Broccoli Sweet Potato Fritters with Turmeric Spiced Yogurt
I love a good fritter. I already have a broccoli fritter on the site, and while this version is similar, I decided to put a new spin on it—because I’m such a fan of both fritters and broccoli. This one features another of my favorite vegetables: the sweet potato, making it even more nutritious.
As I try to stay away from cow dairy, I often use sheep yogurt as a substitute for dips and toppings. However, a non-dairy option such as coconut yogurt works beautifully as well.
As always, I encourage you to have fun and experiment with any recipe I share.
Broccoli, still in season, is a nutritional powerhouse—one of the most nutrient-dense vegetables we can eat. It’s rich in vitamins C, K, and A (as beta-carotene), as well as folate. It also contains antioxidants, fiber, and prebiotic compounds, and I, for one, love its versatility.
Sweet potatoes are a resistant starch, which helps support gut health and blood sugar balance. They are also rich in antioxidants. In this recipe, I used a garnet sweet potato for its bright orange flesh, but a Japanese or purple variety would be delicious as well—the purple could add a beautiful pop of color.
I especially love the color of the accompanying yogurt topping, which turns a vibrant yellow from the turmeric. The lemon zest, sumac, and fennel add layers of bright, fresh flavor.
This dish makes a perfect passable appetizer for gatherings—you can easily pick up each fritter with your hands and dip it in the sauce. It also works beautifully as a side dish for brunch, lunch, or dinner, plated with the sauce drizzled over them. Enjoy immediately, or make ahead and reheat on a tray in a 275°F/ 135 C for about 10 minutes before serving.
Makes: 10–12 fritters | Prep time: 15 minutes | Cook time: 25 minutes | Total time: 40 minutes
Gather for the fritters
1/4 cup (40 grams) yellow or white onion, diced
1/2 head broccoli, grated
1 medium sweet potato, peeled and grated
1/4 cup (15 grams) finely chopped parsley
3 tablespoons cassava flour
2 eggs
1 teaspoon ground coriander
1/2 teaspoon garlic powder
1 1/2 teaspoons salt
Pepper to taste
Olive oil or avocado oil, for frying
Make the fritters
Mix all ingredients in a bowl until well combined. Heat a large frying pan over medium heat and add enough oil to coat the bottom generously.

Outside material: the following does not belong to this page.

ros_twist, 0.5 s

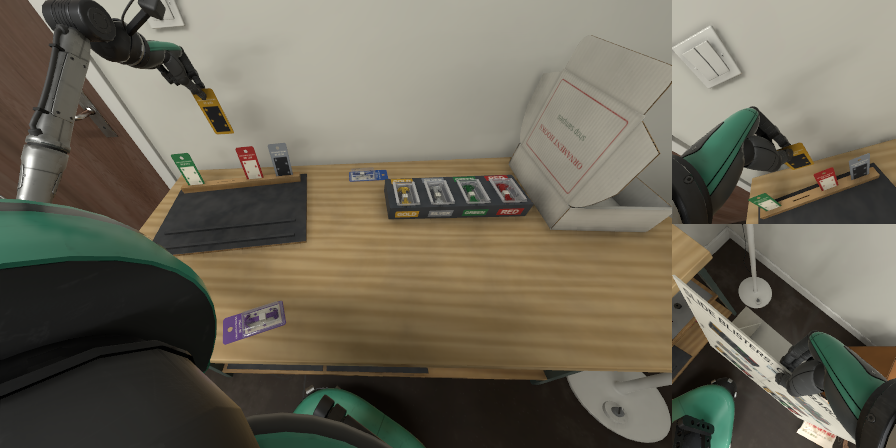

Working in batches and using a medium cookie scoop, drop mounds of the mixture into the pan (about 4 at a time). Using a spatula, gently flatten each mound into a 1/3-inch-thick patty.
Cook for 3–4 minutes on the first side, being careful not to burn. The fritters are delicate, so flip them gently and cook for another 2–3 minutes, until golden and cooked through.
Transfer to a paper towel–lined plate and repeat with the remaining mixture.
Gather for the spiced yogurt sauce
6 oz (170 grams)sheep yogurt
1 1/2 teaspoons turmeric
1 teaspoon sumac
1/2 teaspoon fennel pollen
Zest of 1 lemon
2 tablespoons chopped chives
Salt and pepper to taste
Make the spiced yogurt sauce
Place the yogurt in a small bowl. Add the turmeric, sumac, fennel pollen, lemon zest, chives, salt, and pepper. Whisk until smooth and well combined.
This can be made ahead of time and stored in an airtight container in the refrigerator.
When serving, you can dip the fritters into the sauce, or plate them with a dollop of yogurt sauce on top. Garnish with edible flowers and/or freshly chopped herbs if desired.